Above all, nothing can replace love. Students know why we are in the classroom. They sense if we value them and their opinions. They know this by our deportment in and out of class, and not by what we require in our syllabi. The longer I teach, the more I realize just how much I can improve. Teaching is like reading the book of Romans. On the one hand, you go away feeling wretched and ashamed because you realize just how short you fall of God's expectations for you. On the other hand, you go away encouraged because Paul has shown you the way to make progress in holiness. If I take small steps and don’t bite off more than I can chew, I can become a better classroom teacher.
At least that's my goal.
7:42 PM Care to meet our New Testament faculty? From left to right are Scott Kellum, Ben Merkle, Andreas Köstenberger, Dave Lanier, and David Beck. (Maurice Robinson is on sabbatical.)
Special thanks to our dean Ken Keathley (pictured in the background) for hosting us for lunch today. What a pleasure to work with such a great faculty.
7:12 PM Good evening, bloggers and bloggerettes!
When I lived in California I knew a man who had suffered from cancer. I prayed for him frequently. Eventually his cancer went into remission. He prayed that God would allow his cancer to return if it would bring him closer to God. In his final year of his life he found God in a closer way than he had ever known before. And then he died – of cancer.

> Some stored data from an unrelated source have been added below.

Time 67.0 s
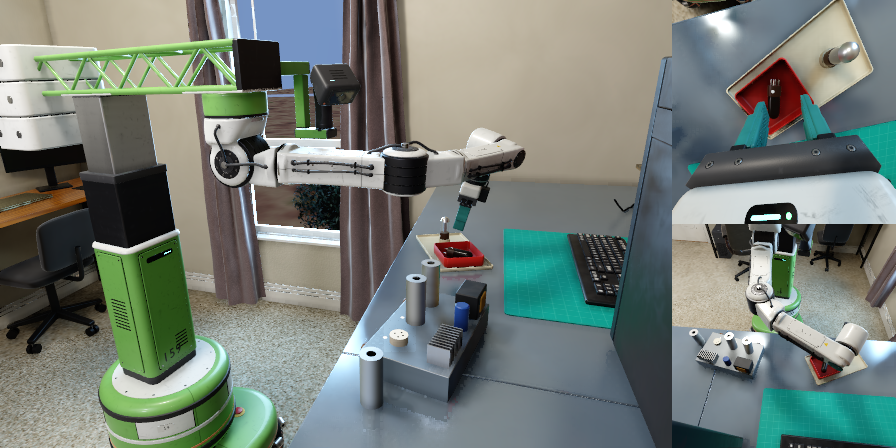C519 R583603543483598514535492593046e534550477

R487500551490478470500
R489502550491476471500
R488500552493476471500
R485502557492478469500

Some problems never disappear, like Paul's thorn in the flesh. (Or was it a "stake"?) They never go away because they weren't meant to. When we pursue the health that God provides more than we seek after God Himself, we often get neither. Problems have the power to drive us to our knees, begging God for mercy and comfort. "You are not alone," they whisper. Thorns allow us to survive in a world of disappointment.

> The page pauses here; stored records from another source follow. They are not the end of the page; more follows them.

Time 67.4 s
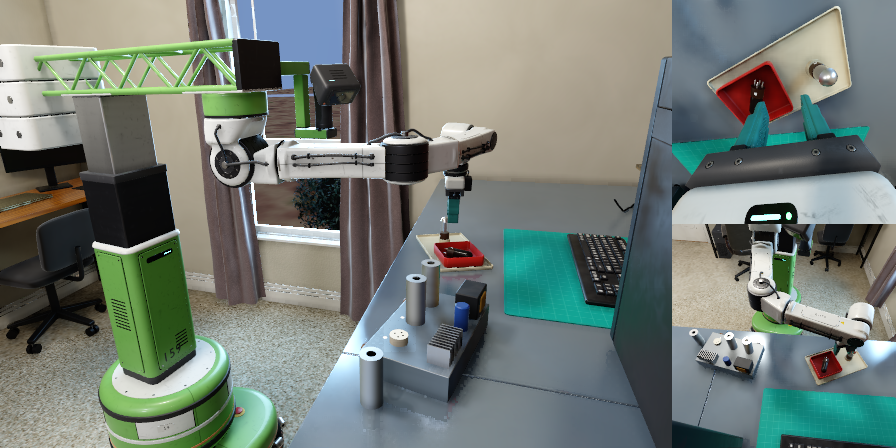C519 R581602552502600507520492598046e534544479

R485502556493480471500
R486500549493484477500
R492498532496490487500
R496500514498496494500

God has given us a thorn in the form of metastatic uterine cancer. Unless God intervenes, Becky will undergo hospital treatments for her lung tumors the rest of her days. My purpose is to walk the prickly pathway with her and do everything in my power to release her for service to the God whom she loves and serves so selflessly. I admit that my own selfish desires often masquerade as commitment to Becky's health. My prayer has become, "O God, I need Becky desperately. But I would find you to be sufficient in the midst of my pain and loss. I would thank you for shattering the security of my world so that I might begin to look for the eternal city made without hands. Wean me from earth, O Lord."
Our days are numbered. They are all in God's hands. In the meantime, He pulls back the curtain and gives us glimpses of heaven. A suffering woman who consistently seeks the welfare of others more than her own? That is a work of God. I find myself time and again wanting to shake everyone I meet by the shoulders and cry out, "How I love that woman!"